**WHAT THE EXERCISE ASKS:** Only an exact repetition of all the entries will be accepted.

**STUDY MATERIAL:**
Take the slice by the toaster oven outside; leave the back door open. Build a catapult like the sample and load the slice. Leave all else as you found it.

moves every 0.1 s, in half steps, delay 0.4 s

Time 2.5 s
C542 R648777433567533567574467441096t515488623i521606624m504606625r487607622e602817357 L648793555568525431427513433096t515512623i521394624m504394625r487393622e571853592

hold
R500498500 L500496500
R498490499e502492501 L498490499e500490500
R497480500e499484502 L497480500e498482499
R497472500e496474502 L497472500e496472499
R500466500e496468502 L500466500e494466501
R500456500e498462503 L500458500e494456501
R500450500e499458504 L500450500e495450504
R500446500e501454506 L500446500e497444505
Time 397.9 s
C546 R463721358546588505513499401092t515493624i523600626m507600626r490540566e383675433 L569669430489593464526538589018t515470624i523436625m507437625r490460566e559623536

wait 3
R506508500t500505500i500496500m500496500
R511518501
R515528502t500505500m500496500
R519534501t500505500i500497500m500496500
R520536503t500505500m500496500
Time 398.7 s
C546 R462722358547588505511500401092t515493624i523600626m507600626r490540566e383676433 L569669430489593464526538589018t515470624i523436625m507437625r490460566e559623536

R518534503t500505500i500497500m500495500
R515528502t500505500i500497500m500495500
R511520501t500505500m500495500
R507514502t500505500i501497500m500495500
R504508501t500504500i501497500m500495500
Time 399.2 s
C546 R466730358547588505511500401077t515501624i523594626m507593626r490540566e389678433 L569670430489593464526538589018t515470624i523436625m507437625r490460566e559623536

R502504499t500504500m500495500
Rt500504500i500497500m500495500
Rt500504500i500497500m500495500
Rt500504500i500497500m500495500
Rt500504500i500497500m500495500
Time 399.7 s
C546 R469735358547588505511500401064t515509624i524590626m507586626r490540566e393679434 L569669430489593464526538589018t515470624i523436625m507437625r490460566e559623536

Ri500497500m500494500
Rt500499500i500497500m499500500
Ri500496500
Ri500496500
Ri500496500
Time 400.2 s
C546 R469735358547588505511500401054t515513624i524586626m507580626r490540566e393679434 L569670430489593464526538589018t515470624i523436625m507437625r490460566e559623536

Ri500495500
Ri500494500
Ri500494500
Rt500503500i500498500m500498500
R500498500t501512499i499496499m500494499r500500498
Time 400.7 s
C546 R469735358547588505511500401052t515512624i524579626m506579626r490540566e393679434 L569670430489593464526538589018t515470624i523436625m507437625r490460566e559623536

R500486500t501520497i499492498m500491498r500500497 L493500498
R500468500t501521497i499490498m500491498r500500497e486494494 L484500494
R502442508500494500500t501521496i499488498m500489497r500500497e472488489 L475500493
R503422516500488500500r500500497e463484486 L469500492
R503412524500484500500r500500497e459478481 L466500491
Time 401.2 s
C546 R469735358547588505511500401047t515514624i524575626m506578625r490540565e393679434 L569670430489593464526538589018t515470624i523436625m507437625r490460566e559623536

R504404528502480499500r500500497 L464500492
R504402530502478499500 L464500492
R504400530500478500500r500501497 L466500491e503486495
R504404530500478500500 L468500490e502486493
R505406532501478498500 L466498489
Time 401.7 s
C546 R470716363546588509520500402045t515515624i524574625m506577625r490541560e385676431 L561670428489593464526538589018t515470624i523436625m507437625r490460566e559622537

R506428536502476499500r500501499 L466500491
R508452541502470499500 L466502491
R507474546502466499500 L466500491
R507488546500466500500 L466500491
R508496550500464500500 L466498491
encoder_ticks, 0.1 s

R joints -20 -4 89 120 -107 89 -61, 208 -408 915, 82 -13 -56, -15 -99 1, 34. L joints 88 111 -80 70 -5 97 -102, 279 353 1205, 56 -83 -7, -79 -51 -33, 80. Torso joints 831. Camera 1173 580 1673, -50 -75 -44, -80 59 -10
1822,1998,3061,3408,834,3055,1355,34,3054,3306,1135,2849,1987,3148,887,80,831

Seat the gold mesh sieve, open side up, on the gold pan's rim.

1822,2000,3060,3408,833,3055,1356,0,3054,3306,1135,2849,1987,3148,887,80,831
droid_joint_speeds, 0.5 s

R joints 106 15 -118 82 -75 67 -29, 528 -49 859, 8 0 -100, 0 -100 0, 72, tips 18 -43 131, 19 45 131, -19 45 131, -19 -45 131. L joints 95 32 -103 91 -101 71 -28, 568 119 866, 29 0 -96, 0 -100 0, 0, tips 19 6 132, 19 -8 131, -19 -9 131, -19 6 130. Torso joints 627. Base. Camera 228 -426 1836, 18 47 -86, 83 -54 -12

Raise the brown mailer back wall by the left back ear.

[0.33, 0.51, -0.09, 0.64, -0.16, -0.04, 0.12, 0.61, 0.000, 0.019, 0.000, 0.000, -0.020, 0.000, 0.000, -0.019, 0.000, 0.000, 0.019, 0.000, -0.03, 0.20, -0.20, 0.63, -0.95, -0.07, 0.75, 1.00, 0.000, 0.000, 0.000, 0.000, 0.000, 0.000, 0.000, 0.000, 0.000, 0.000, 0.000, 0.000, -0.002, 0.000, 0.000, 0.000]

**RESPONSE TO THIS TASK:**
Take the slice by the toaster oven outside; leave the back door open. Build a catapult like the sample and load the slice. Leave all else as you found it.

moves every 0.1 s, in half steps, delay 0.4 s

Time 2.5 s
C542 R648777433567533567574467441096t515488623i521606624m504606625r487607622e602817357 L648793555568525431427513433096t515512623i521394624m504394625r487393622e571853592

hold
R500498500 L500496500
R498490499e502492501 L498490499e500490500
R497480500e499484502 L497480500e498482499
R497472500e496474502 L497472500e496472499
R500466500e496468502 L500466500e494466501
R500456500e498462503 L500458500e494456501
R500450500e499458504 L500450500e495450504
R500446500e501454506 L500446500e497444505
Time 397.9 s
C546 R463721358546588505513499401092t515493624i523600626m507600626r490540566e383675433 L569669430489593464526538589018t515470624i523436625m507437625r490460566e559623536

wait 3
R506508500t500505500i500496500m500496500
R511518501
R515528502t500505500m500496500
R519534501t500505500i500497500m500496500
R520536503t500505500m500496500
Time 398.7 s
C546 R462722358547588505511500401092t515493624i523600626m507600626r490540566e383676433 L569669430489593464526538589018t515470624i523436625m507437625r490460566e559623536

R518534503t500505500i500497500m500495500
R515528502t500505500i500497500m500495500
R511520501t500505500m500495500
R507514502t500505500i501497500m500495500
R504508501t500504500i501497500m500495500
Time 399.2 s
C546 R466730358547588505511500401077t515501624i523594626m507593626r490540566e389678433 L569670430489593464526538589018t515470624i523436625m507437625r490460566e559623536

R502504499t500504500m500495500
Rt500504500i500497500m500495500
Rt500504500i500497500m500495500
Rt500504500i500497500m500495500
Rt500504500i500497500m500495500
Time 399.7 s
C546 R469735358547588505511500401064t515509624i524590626m507586626r490540566e393679434 L569669430489593464526538589018t515470624i523436625m507437625r490460566e559623536

Ri500497500m500494500
Rt500499500i500497500m499500500
Ri500496500
Ri500496500
Ri500496500
Time 400.2 s
C546 R469735358547588505511500401054t515513624i524586626m507580626r490540566e393679434 L569670430489593464526538589018t515470624i523436625m507437625r490460566e559623536

Ri500495500
Ri500494500
Ri500494500
Rt500503500i500498500m500498500
R500498500t501512499i499496499m500494499r500500498
Time 400.7 s
C546 R469735358547588505511500401052t515512624i524579626m506579626r490540566e393679434 L569670430489593464526538589018t515470624i523436625m507437625r490460566e559623536

R500486500t501520497i499492498m500491498r500500497 L493500498
R500468500t501521497i499490498m500491498r500500497e486494494 L484500494
R502442508500494500500t501521496i499488498m500489497r500500497e472488489 L475500493
R503422516500488500500r500500497e463484486 L469500492
R503412524500484500500r500500497e459478481 L466500491
Time 401.2 s
C546 R469735358547588505511500401047t515514624i524575626m506578625r490540565e393679434 L569670430489593464526538589018t515470624i523436625m507437625r490460566e559623536

R504404528502480499500r500500497 L464500492
R504402530502478499500 L464500492
R504400530500478500500r500501497 L466500491e503486495
R504404530500478500500 L468500490e502486493
R505406532501478498500 L466498489
Time 401.7 s
C546 R470716363546588509520500402045t515515624i524574625m506577625r490541560e385676431 L561670428489593464526538589018t515470624i523436625m507437625r490460566e559622537

R506428536502476499500r500501499 L466500491
R508452541502470499500 L466502491
R507474546502466499500 L466500491
R507488546500466500500 L466500491
R508496550500464500500 L466498491
encoder_ticks, 0.1 s

R joints -20 -4 89 120 -107 89 -61, 208 -408 915, 82 -13 -56, -15 -99 1, 34. L joints 88 111 -80 70 -5 97 -102, 279 353 1205, 56 -83 -7, -79 -51 -33, 80. Torso joints 831. Camera 1173 580 1673, -50 -75 -44, -80 59 -10
1822,1998,3061,3408,834,3055,1355,34,3054,3306,1135,2849,1987,3148,887,80,831

Seat the gold mesh sieve, open side up, on the gold pan's rim.

1822,2000,3060,3408,833,3055,1356,0,3054,3306,1135,2849,1987,3148,887,80,831
droid_joint_speeds, 0.5 s

R joints 106 15 -118 82 -75 67 -29, 528 -49 859, 8 0 -100, 0 -100 0, 72, tips 18 -43 131, 19 45 131, -19 45 131, -19 -45 131. L joints 95 32 -103 91 -101 71 -28, 568 119 866, 29 0 -96, 0 -100 0, 0, tips 19 6 132, 19 -8 131, -19 -9 131, -19 6 130. Torso joints 627. Base. Camera 228 -426 1836, 18 47 -86, 83 -54 -12

Raise the brown mailer back wall by the left back ear.

[0.33, 0.51, -0.09, 0.64, -0.16, -0.04, 0.12, 0.61, 0.000, 0.019, 0.000, 0.000, -0.020, 0.000, 0.000, -0.019, 0.000, 0.000, 0.019, 0.000, -0.03, 0.20, -0.20, 0.63, -0.95, -0.07, 0.75, 1.00, 0.000, 0.000, 0.000, 0.000, 0.000, 0.000, 0.000, 0.000, 0.000, 0.000, 0.000, 0.000, -0.002, 0.000, 0.000, 0.000]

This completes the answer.